MATH 735 – Risk analysis, Stochastic Optimization and Reinforcement Learning (3-0-3)
The course provides a rigorous introduction to optimization methods and mathematical statistics relevant in the domain of applied optimization based on risk-reward decision rules, thus encompassing risk models in commodity and financial markets, and associated one or multi-period optimization problems. Recent evolution of the concept and taxonomy of risk provides a comprehensive mathematical framework to evaluate and assess the exposure to sources of risk whose impact may severely jeopardize effective decision making. The course includes recently developed methods for optimal decision making under uncertainty. Particular emphasis is given to decision models in a dynamic, multiperiod framework.
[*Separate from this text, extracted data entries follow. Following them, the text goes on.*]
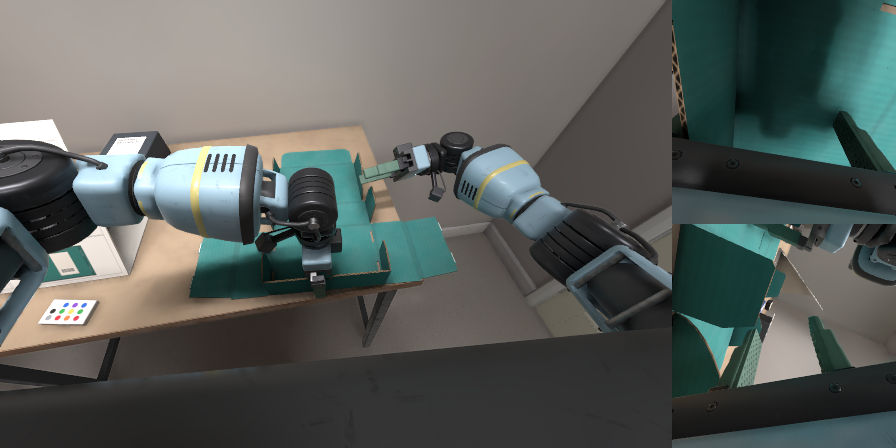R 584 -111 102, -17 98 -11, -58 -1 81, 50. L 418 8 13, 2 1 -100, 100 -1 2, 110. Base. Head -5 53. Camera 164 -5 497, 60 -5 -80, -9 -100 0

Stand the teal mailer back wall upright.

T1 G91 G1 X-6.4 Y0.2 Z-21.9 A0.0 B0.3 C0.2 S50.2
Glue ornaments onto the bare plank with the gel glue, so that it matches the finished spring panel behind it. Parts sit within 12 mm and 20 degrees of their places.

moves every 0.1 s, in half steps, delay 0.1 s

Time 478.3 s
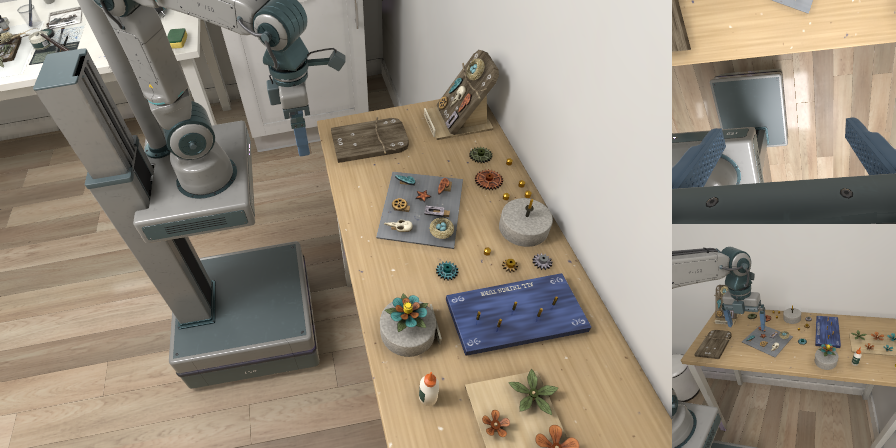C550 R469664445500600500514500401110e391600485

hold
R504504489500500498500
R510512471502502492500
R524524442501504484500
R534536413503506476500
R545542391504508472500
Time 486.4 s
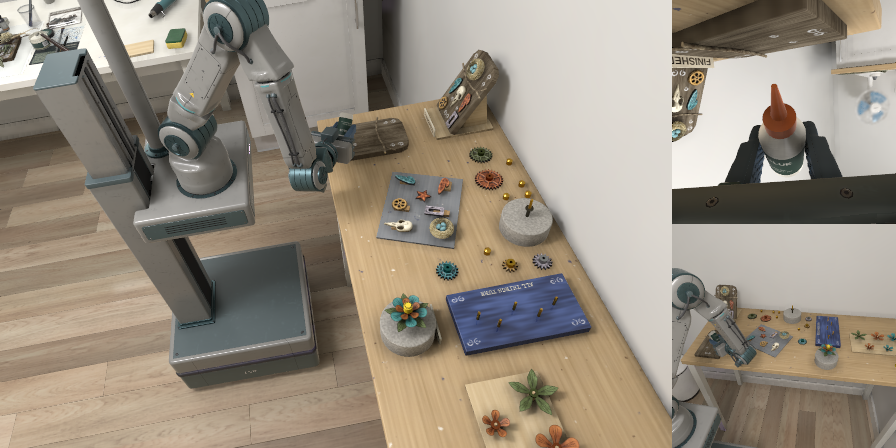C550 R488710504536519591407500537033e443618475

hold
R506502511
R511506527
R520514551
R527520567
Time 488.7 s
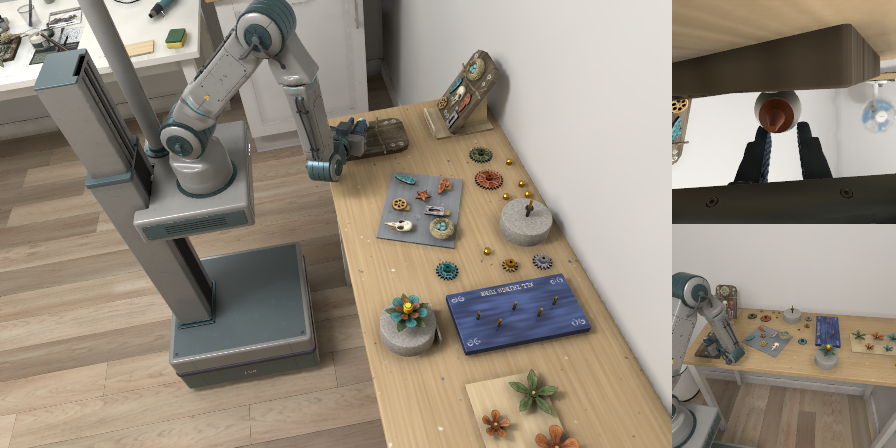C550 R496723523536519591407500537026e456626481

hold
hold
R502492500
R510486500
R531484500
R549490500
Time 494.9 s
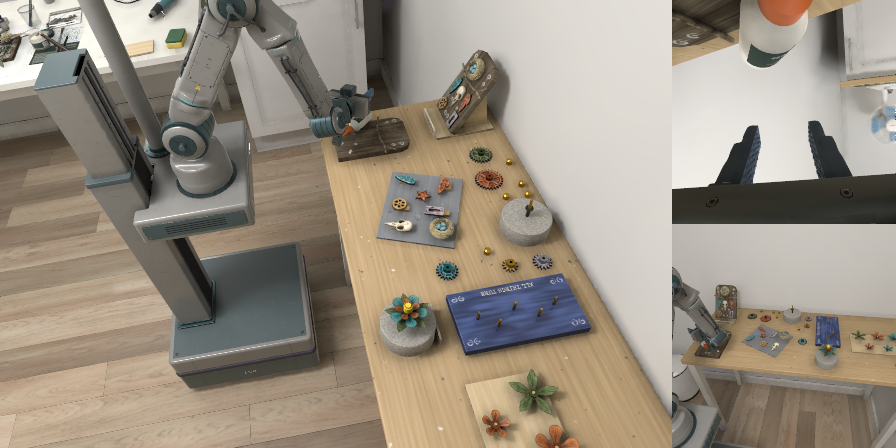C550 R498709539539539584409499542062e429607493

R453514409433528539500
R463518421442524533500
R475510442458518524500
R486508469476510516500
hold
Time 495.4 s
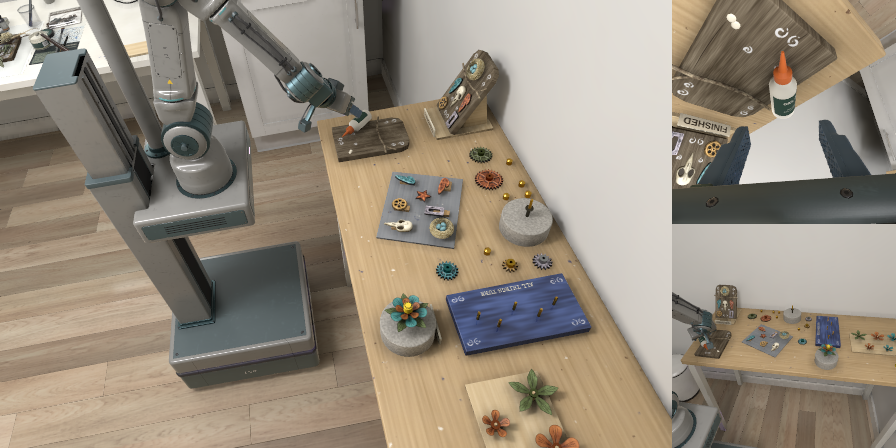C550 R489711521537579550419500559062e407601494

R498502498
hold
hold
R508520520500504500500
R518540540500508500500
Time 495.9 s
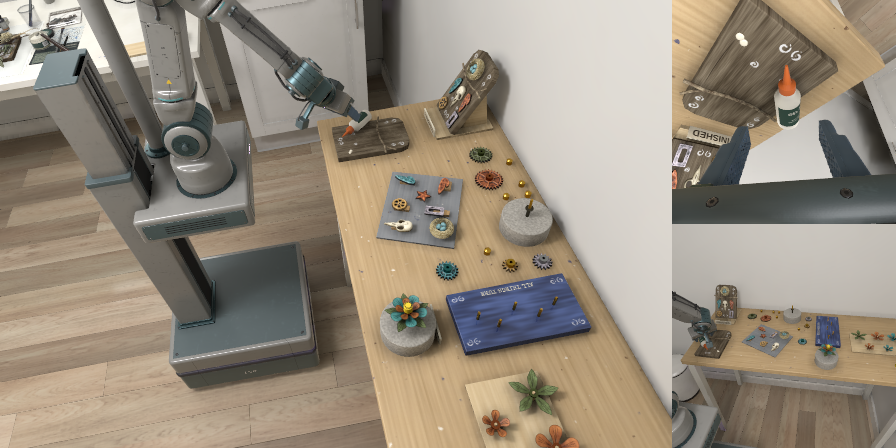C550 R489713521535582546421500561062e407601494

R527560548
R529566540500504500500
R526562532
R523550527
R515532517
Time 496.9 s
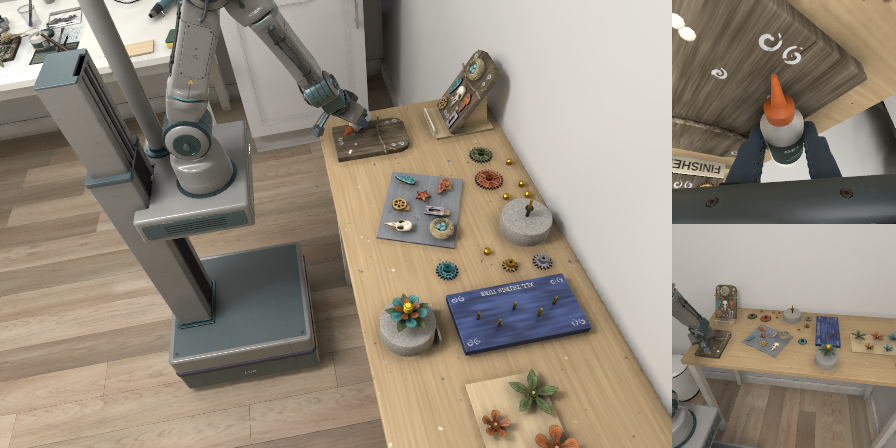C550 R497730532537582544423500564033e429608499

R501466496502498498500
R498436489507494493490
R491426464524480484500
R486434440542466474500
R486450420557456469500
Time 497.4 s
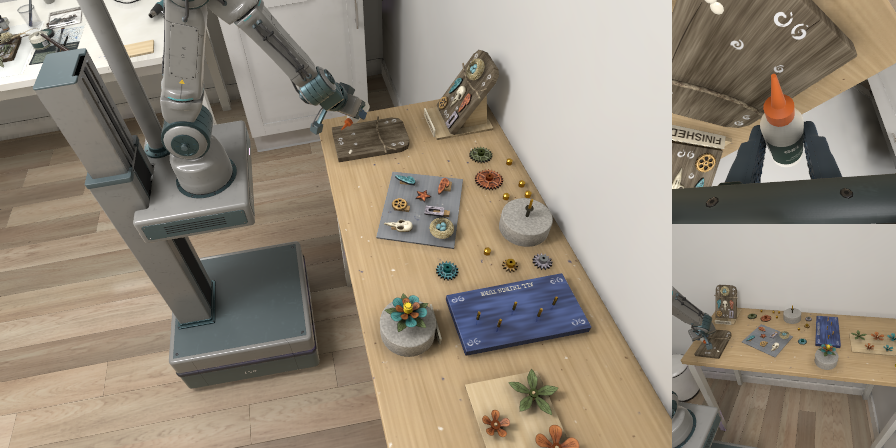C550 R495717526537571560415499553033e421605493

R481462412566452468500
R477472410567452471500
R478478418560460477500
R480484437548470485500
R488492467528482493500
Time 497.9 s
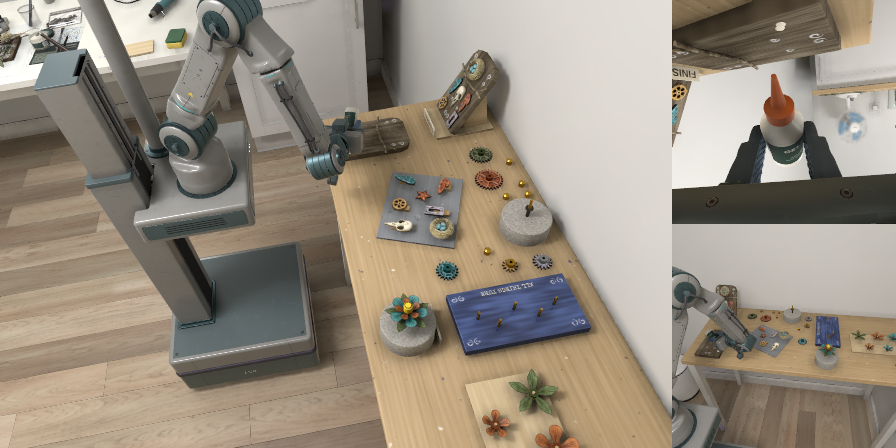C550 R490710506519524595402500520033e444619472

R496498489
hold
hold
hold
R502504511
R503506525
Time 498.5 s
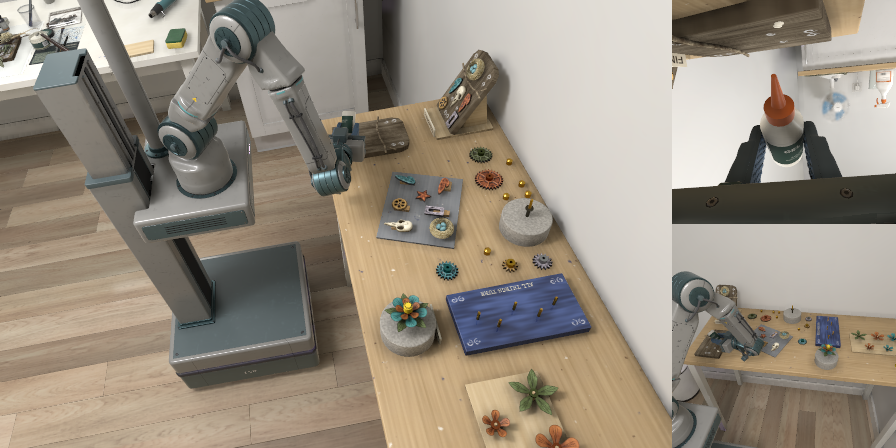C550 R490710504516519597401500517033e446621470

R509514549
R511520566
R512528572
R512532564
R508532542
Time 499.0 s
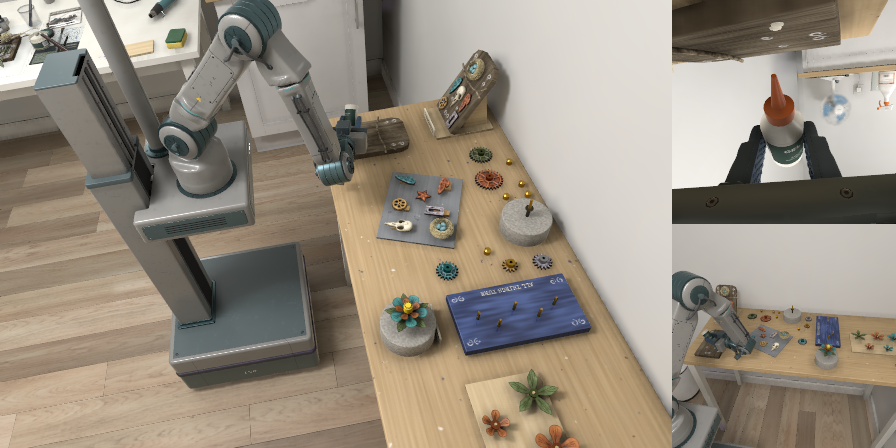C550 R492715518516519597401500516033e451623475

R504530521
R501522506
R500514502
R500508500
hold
MATH 777 – Mathematical Models for Biology and Epidemiology (3-0-3)
This is an advanced course in Mathematical Modelling for the Biosciences with emphasis on Epidemiology and related topics. The instructor should select timely topics and adapt the course to the needs of the students from a vast portfolio of research areas including population dynamics, epidemiology, modelling of infectious diseases and model calibration and validation.
MATH 787 – Mathematical Imaging (3-0-3)
This course will cover the mathematical conceptual foundations of medical imaging science. These fundamentals cover topics such as signal processing, noise analysis, and image reconstruction with a large focus on Fourier Transforms. The course includes theoretical foundations and concept applications through exercises based on computational environment such as Matlab. The course includes also a project compiling all the fundamental concepts introduced for real data applications such as medical and engineering research challenges.